Here’s a few links to some longer pieces that might be of interest on a lazy Sunday:
1. How Democrats Can Win on the Economy — this is the full release of the Democracy Corps poll/research effort that I referenced earlier this week. At the link, you can find the fill report as well as the crosstabs, but here are a couple of key points:
- Current Democratic narratives fail to meet voters where they are and how they perceive and experience a very tough new economy. Since 2009, two-thirds have viewed the economy negatively, with a surge of people reporting reduced wages and benefits.
- The Republicans have lost major ground with voters on their signature issue, addressing the budget deficit and spending (44 percent, down from 51 percent a month ago), though voters are holding back from Democrats and President Obama on the economy.
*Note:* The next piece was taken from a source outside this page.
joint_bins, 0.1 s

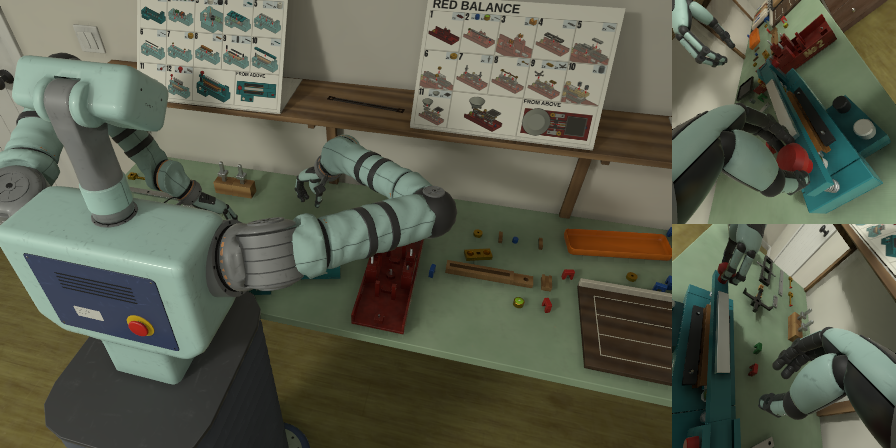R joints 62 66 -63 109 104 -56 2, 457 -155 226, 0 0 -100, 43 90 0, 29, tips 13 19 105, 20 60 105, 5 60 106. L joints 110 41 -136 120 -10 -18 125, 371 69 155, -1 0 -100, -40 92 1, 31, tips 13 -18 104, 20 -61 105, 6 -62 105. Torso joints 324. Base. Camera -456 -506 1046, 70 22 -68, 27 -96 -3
- To get heard anew, Democrats must do the counter-intuitive – forget the past, the financial crisis and recovery. For people, the economy is a set of powerful on-going realities: a middle class smashed and struggling, American jobs being lost, the country and people in debt and the nexus of big money and power that leaves people excluded.
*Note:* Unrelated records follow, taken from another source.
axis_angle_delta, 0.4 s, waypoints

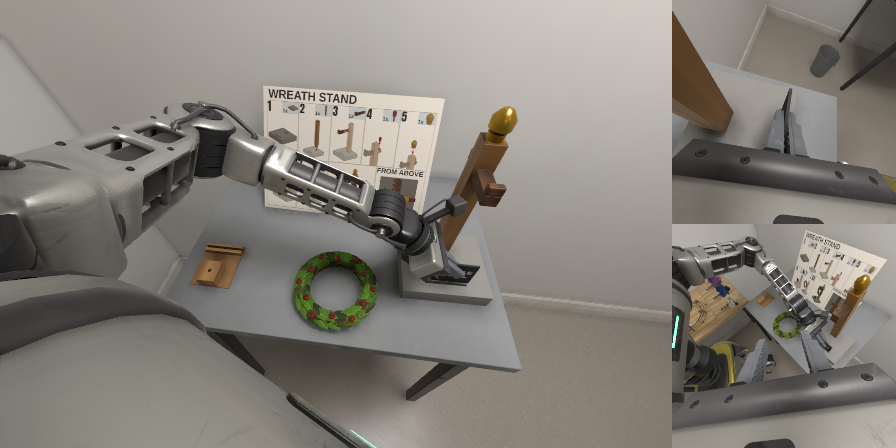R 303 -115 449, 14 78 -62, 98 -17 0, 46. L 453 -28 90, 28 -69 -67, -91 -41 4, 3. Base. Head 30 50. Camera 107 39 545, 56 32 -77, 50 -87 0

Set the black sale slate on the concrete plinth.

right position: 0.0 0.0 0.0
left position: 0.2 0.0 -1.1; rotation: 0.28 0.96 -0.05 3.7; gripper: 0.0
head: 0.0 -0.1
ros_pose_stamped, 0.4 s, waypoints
2. Melissa Harris-Perry writes about Three Things I Love About the Herman Cain Campaign. This is good stuff and most of her commenters here do not get the point. Harris-Perry reminds everyone that there are reasons why the black community is not as monolithic as white politicians and pundits try to maintain. But the black community still is working on voting their best interests (and not always getting what they want), rather than succumb to the interests of those they’d like to be.
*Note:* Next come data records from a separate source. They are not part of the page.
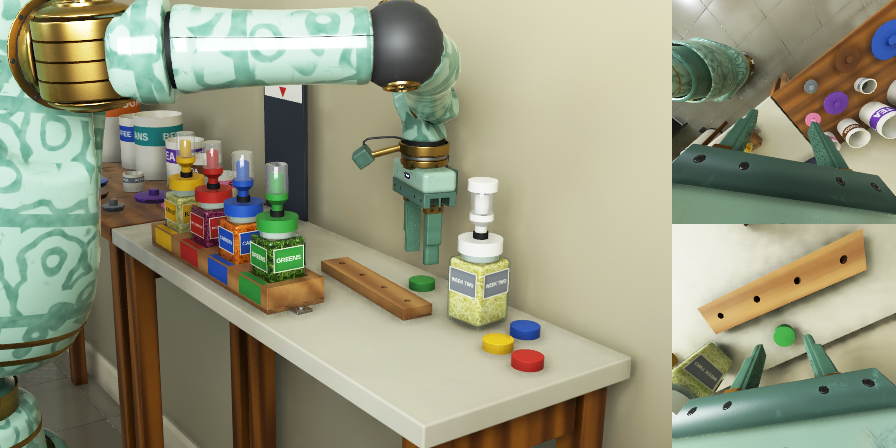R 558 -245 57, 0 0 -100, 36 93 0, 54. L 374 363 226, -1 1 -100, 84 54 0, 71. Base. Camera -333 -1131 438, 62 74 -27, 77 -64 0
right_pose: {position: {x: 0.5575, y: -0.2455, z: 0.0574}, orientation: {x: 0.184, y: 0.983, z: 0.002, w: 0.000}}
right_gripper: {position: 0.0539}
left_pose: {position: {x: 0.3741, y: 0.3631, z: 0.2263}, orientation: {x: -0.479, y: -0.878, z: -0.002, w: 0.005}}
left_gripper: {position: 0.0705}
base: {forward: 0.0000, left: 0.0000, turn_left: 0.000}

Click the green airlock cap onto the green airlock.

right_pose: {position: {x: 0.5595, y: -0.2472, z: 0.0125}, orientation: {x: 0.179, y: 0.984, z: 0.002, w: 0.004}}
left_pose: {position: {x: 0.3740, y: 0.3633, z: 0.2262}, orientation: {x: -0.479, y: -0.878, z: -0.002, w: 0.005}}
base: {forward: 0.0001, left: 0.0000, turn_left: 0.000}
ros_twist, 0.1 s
3. Kevin Drum notes that the people who make the argument that the stimulus didn’t work, aren’t even paying attention to the data they provide. (Clusterstock provides additional data on the effect of the stimulus on the GDP and what its withdrawal might mean.) This represents the genuine Achilles heel of the Obama Administration — policies that ricked a great deal to get the financial system in some order, and little policy meant to deal with making regular Americans whole from the economy that the GOP ran into a ditch.